TODO.md
-
Rename repositories in the packages/storage to use the word Storage instead of Repository.
-
Vector Storage (not chunk storage)
- Rename the files from packages/storage/src/vector-storage to packages/storage/src/vector
- No fixed column names, use the schema to define the columns.
- Option for which column to use if there are multiple, default to the first one.
- Use @mceachen/sqlite-vec for sqlite storage.
-
Chunks and nodes are not always the same.
- And we may need to save the chunk's node path. Or paths? or document range? Standard metadata?

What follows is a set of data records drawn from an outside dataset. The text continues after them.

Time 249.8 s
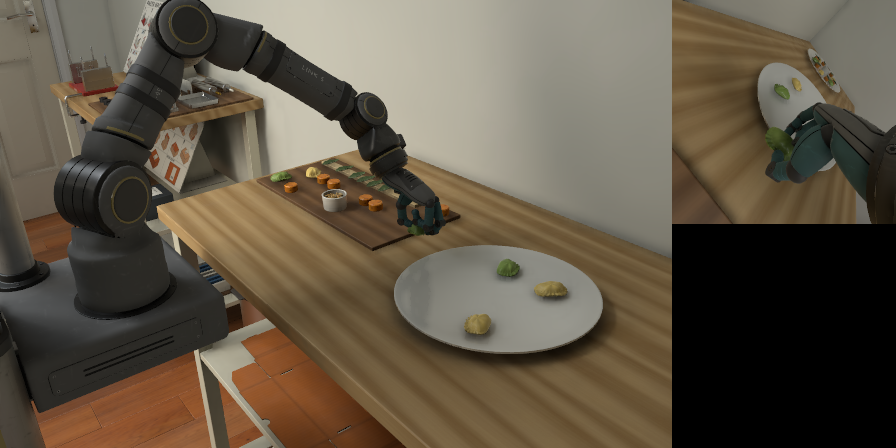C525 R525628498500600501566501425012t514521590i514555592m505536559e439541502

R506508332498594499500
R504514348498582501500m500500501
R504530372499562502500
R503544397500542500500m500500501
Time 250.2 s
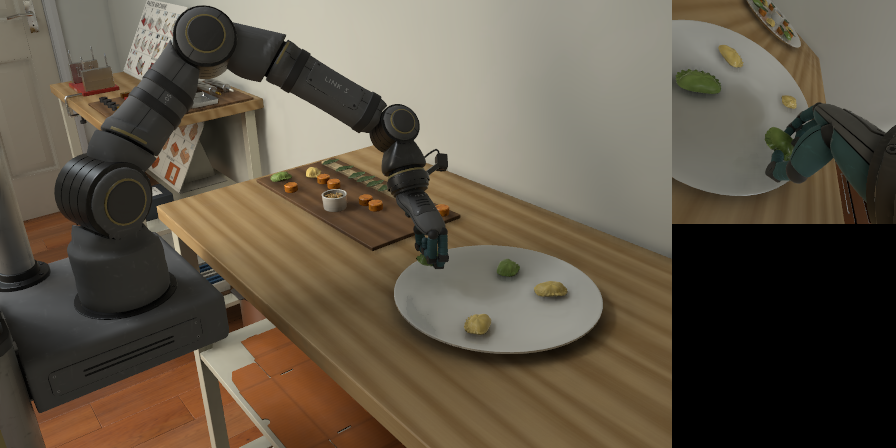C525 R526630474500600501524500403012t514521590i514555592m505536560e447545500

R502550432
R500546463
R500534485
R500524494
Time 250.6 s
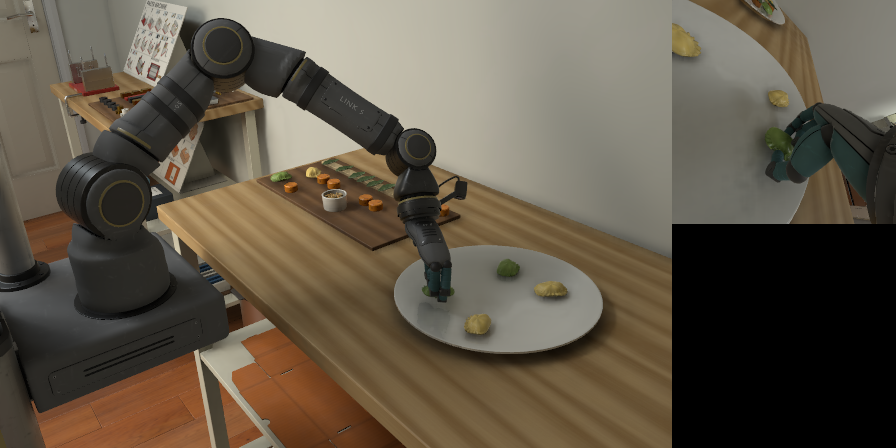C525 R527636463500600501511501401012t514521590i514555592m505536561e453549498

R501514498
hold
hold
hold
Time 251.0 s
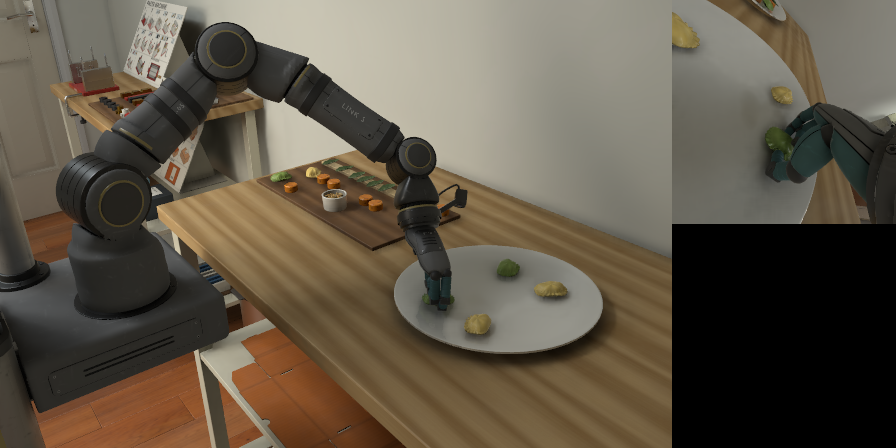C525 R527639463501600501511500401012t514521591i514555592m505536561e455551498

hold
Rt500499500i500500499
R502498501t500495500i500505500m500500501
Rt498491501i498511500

- Instead of passing doc_id around, pass a document key that is of type unknown (string or object)
-
Get a better model for question answering.
-
Get a better model for named entity recognition, the current one recognized everything as a token, not helpful.
-
Titles are not making it into the chunks.
-
Tests for CLI commands.
-
Add ability for queues to specify if inputs should be converted to text, binary blob, a transferable object, structured clone, or just passed as is.
-
Add specialized versions of the task queues for hugging face transformers and tensorflow mediapipe.
-
Audio conversion like the image conversion
-
rename the registration stuff to not look ugly: registerHuggingfaceTransformers() and registerHuggingfaceTransformersUsingWorkers() and registerHuggingfaceTransformersInsideWorker()
-
fix image transferables
-
Consider different ways to connect tasks to queues. What is a task? What is a job?
onnx-community/ModernBERT-finetuned-squad-ONNX - summarization
The sqlitevectorstorage currently does not use a built in vector search. Use @mceachen/sqlite-vec for sqlite storage vector indexing.